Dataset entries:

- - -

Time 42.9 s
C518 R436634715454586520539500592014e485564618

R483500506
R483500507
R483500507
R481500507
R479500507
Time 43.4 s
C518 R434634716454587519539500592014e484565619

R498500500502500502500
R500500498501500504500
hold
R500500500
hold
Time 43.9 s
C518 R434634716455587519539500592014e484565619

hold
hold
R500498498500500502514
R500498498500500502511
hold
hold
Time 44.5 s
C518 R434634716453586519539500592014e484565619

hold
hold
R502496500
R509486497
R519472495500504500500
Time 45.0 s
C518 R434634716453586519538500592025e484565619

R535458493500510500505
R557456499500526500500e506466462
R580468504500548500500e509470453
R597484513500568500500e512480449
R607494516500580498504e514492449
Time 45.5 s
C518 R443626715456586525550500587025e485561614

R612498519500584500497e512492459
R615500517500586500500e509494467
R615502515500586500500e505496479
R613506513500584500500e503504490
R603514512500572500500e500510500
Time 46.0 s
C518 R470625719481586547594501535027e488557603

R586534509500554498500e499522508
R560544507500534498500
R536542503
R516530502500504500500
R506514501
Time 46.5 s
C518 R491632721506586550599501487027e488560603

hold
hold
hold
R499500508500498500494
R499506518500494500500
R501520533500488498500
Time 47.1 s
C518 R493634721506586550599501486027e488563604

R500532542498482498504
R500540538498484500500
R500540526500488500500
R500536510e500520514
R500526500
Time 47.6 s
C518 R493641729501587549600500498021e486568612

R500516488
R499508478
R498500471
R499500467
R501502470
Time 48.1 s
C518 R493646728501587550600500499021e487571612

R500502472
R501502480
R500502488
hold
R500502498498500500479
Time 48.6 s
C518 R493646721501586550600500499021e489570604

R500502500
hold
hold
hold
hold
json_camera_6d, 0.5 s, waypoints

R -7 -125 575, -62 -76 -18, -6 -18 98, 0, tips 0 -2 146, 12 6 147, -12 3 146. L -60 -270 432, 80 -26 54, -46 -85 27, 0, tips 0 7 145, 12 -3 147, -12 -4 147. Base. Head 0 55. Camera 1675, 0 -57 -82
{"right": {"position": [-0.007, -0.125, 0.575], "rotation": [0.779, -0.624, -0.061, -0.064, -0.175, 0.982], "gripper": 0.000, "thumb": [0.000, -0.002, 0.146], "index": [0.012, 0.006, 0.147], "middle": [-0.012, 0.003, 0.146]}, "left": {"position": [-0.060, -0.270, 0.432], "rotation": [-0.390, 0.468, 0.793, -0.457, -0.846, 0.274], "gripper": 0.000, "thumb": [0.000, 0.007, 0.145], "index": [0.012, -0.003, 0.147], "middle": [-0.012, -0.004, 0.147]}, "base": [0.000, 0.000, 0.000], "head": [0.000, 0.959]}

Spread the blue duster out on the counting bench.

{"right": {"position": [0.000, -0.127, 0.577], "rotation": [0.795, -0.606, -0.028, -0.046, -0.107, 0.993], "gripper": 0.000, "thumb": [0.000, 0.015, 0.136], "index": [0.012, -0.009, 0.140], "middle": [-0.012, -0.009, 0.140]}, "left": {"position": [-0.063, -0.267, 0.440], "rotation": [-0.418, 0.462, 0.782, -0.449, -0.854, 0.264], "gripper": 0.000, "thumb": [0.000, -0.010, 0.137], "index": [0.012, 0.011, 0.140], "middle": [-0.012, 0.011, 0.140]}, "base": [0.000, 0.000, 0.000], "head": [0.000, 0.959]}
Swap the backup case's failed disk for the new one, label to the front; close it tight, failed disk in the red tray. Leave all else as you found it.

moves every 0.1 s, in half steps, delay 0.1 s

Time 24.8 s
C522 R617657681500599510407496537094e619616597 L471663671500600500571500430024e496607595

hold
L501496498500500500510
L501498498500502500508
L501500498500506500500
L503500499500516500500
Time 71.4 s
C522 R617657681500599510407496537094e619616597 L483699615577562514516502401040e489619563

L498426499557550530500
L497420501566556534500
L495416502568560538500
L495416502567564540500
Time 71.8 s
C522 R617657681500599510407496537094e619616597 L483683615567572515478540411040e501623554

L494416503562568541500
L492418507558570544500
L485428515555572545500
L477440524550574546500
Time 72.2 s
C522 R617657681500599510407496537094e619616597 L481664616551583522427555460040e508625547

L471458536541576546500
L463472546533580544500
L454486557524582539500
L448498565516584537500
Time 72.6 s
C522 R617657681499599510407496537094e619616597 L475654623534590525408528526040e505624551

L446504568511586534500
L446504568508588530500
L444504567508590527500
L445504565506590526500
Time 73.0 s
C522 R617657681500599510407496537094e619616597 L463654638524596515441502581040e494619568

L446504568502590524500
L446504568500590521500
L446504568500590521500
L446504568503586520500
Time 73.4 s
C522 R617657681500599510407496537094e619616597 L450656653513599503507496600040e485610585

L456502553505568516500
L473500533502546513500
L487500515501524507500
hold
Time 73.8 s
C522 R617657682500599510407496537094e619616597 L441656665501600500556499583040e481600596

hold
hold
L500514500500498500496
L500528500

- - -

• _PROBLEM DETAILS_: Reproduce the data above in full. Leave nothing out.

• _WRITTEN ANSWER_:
Time 42.9 s
C518 R436634715454586520539500592014e485564618

R483500506
R483500507
R483500507
R481500507
R479500507
Time 43.4 s
C518 R434634716454587519539500592014e484565619

R498500500502500502500
R500500498501500504500
hold
R500500500
hold
Time 43.9 s
C518 R434634716455587519539500592014e484565619

hold
hold
R500498498500500502514
R500498498500500502511
hold
hold
Time 44.5 s
C518 R434634716453586519539500592014e484565619

hold
hold
R502496500
R509486497
R519472495500504500500
Time 45.0 s
C518 R434634716453586519538500592025e484565619

R535458493500510500505
R557456499500526500500e506466462
R580468504500548500500e509470453
R597484513500568500500e512480449
R607494516500580498504e514492449
Time 45.5 s
C518 R443626715456586525550500587025e485561614

R612498519500584500497e512492459
R615500517500586500500e509494467
R615502515500586500500e505496479
R613506513500584500500e503504490
R603514512500572500500e500510500
Time 46.0 s
C518 R470625719481586547594501535027e488557603

R586534509500554498500e499522508
R560544507500534498500
R536542503
R516530502500504500500
R506514501
Time 46.5 s
C518 R491632721506586550599501487027e488560603

hold
hold
hold
R499500508500498500494
R499506518500494500500
R501520533500488498500
Time 47.1 s
C518 R493634721506586550599501486027e488563604

R500532542498482498504
R500540538498484500500
R500540526500488500500
R500536510e500520514
R500526500
Time 47.6 s
C518 R493641729501587549600500498021e486568612

R500516488
R499508478
R498500471
R499500467
R501502470
Time 48.1 s
C518 R493646728501587550600500499021e487571612

R500502472
R501502480
R500502488
hold
R500502498498500500479
Time 48.6 s
C518 R493646721501586550600500499021e489570604

R500502500
hold
hold
hold
hold
json_camera_6d, 0.5 s, waypoints

R -7 -125 575, -62 -76 -18, -6 -18 98, 0, tips 0 -2 146, 12 6 147, -12 3 146. L -60 -270 432, 80 -26 54, -46 -85 27, 0, tips 0 7 145, 12 -3 147, -12 -4 147. Base. Head 0 55. Camera 1675, 0 -57 -82
{"right": {"position": [-0.007, -0.125, 0.575], "rotation": [0.779, -0.624, -0.061, -0.064, -0.175, 0.982], "gripper": 0.000, "thumb": [0.000, -0.002, 0.146], "index": [0.012, 0.006, 0.147], "middle": [-0.012, 0.003, 0.146]}, "left": {"position": [-0.060, -0.270, 0.432], "rotation": [-0.390, 0.468, 0.793, -0.457, -0.846, 0.274], "gripper": 0.000, "thumb": [0.000, 0.007, 0.145], "index": [0.012, -0.003, 0.147], "middle": [-0.012, -0.004, 0.147]}, "base": [0.000, 0.000, 0.000], "head": [0.000, 0.959]}

Spread the blue duster out on the counting bench.

{"right": {"position": [0.000, -0.127, 0.577], "rotation": [0.795, -0.606, -0.028, -0.046, -0.107, 0.993], "gripper": 0.000, "thumb": [0.000, 0.015, 0.136], "index": [0.012, -0.009, 0.140], "middle": [-0.012, -0.009, 0.140]}, "left": {"position": [-0.063, -0.267, 0.440], "rotation": [-0.418, 0.462, 0.782, -0.449, -0.854, 0.264], "gripper": 0.000, "thumb": [0.000, -0.010, 0.137], "index": [0.012, 0.011, 0.140], "middle": [-0.012, 0.011, 0.140]}, "base": [0.000, 0.000, 0.000], "head": [0.000, 0.959]}
Swap the backup case's failed disk for the new one, label to the front; close it tight, failed disk in the red tray. Leave all else as you found it.

moves every 0.1 s, in half steps, delay 0.1 s

Time 24.8 s
C522 R617657681500599510407496537094e619616597 L471663671500600500571500430024e496607595

hold
L501496498500500500510
L501498498500502500508
L501500498500506500500
L503500499500516500500
Time 71.4 s
C522 R617657681500599510407496537094e619616597 L483699615577562514516502401040e489619563

L498426499557550530500
L497420501566556534500
L495416502568560538500
L495416502567564540500
Time 71.8 s
C522 R617657681500599510407496537094e619616597 L483683615567572515478540411040e501623554

L494416503562568541500
L492418507558570544500
L485428515555572545500
L477440524550574546500
Time 72.2 s
C522 R617657681500599510407496537094e619616597 L481664616551583522427555460040e508625547

L471458536541576546500
L463472546533580544500
L454486557524582539500
L448498565516584537500
Time 72.6 s
C522 R617657681499599510407496537094e619616597 L475654623534590525408528526040e505624551

L446504568511586534500
L446504568508588530500
L444504567508590527500
L445504565506590526500
Time 73.0 s
C522 R617657681500599510407496537094e619616597 L463654638524596515441502581040e494619568

L446504568502590524500
L446504568500590521500
L446504568500590521500
L446504568503586520500
Time 73.4 s
C522 R617657681500599510407496537094e619616597 L450656653513599503507496600040e485610585

L456502553505568516500
L473500533502546513500
L487500515501524507500
hold
Time 73.8 s
C522 R617657682500599510407496537094e619616597 L441656665501600500556499583040e481600596

hold
hold
L500514500500498500496
L500528500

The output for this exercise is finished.